Increasing prevalence of obesity in primary school children: cohort study - Commentary and explanation
David Ogilvie discusses what is involved in a cohort study and explains what the results of this paper mean
There is increasing public health concern about the
numbers of overweight children and the impact their
weight may have on their future health. In this study, an
auxologist (a person who studies growth) took
measurements from primary school children to see
how they compared with reference standards.
What is a cohort study?
If you are a classical scholar you might remember that
a cohort was a division of the Roman army - a tenth of
a legion. Suppose we wanted to see how the health of
soldiers changes over a period of years. We could randomly select a thousand different soldiers every year
and survey their health. That would be quite useful, but
it would be much more interesting to survey the same
group of soldiers - a cohort - every year to see how the
health of the group changes as time passes.
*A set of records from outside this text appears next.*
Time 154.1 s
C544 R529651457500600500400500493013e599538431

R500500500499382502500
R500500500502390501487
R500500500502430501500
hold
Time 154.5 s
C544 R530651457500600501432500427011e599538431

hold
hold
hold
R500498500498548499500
In this study, the authors have described the health
of a cohort at different ages and compared their observations with what they expected to find.
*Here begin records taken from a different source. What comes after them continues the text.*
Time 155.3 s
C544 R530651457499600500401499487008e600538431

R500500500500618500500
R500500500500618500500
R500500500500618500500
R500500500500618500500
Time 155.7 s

What did they expect to find?
The point to note here is that defining "normal" or reference standards for children's growth is not
straightforward. It is done by plotting the distribution
of height, weight, and other measurements of a large
number of children. In this case, the reference
standards were published in 1975 and 1990. These reference standards soon go out of date: "Don't children
grow up quickly these days?"
By convention, overweight children are defined as
those whose body mass index (BMI) is in the top 15%
of the distribution of BMI in the population. BMI is
calculated by dividing the person's weight in kilograms
by the square of their height in metres. Another way of
saying this is that their BMI is above the 85th centile.
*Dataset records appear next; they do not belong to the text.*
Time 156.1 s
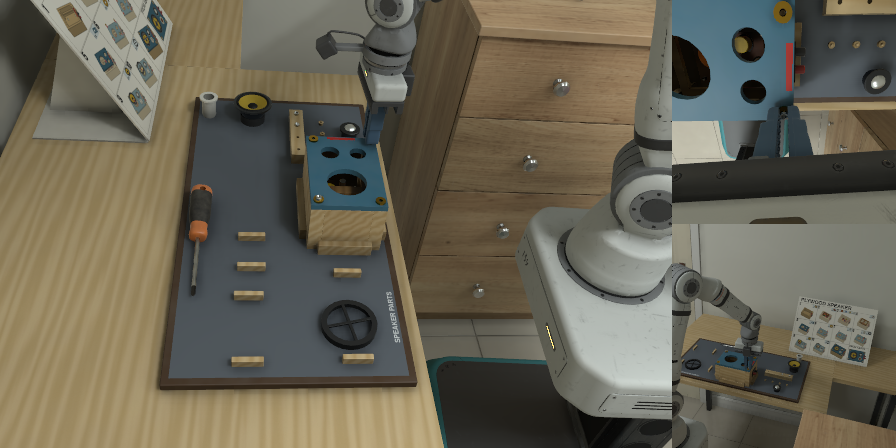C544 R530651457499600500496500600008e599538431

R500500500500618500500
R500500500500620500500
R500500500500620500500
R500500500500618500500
For each age group, the authors took the BMI which
would have qualified a child in the 1990 reference
population as overweight and looked to see what pro
portion of children in this study exceeded that BMI.
The same principle was applied to obese children and
then to both overweight and obese children according
to triceps thickness measurements.
What did they find?
If you look at the columns for 9, 10, and 11 year olds in
the table you can see that quite high proportions of
children had a BMI high enough to qualify them as
overweight or obese - for example, 32% of 11 year old
girls were defined as overweight. Remember, we are
expecting to see only 15%.
Are these real differences, or are they just a chance
finding? The chisquared (X2) test is a statistical test which
compares the numbers of people you have found in different categories with the numbers you expected to see
in each category. The output from the test, shown in the
table footnotes, is a Pvalue, which gives an indication of
how likely it is that the difference between observed and
expected results arose by chance (see box).
Pvalues
You will often see the results of statistical tests
reported as Pvalues. Take the case of the overweight
11 year old girls. Thirty two per cent were overweight
in this study, compared with the 15% we were
expecting. The Pvalue for this comparison is quoted
as P < 0.001. This means that, if there were really no
difference between the Leeds children and the
reference population, the chances of getting this result
would be less than 0.001-that is, less than 1 in 1000.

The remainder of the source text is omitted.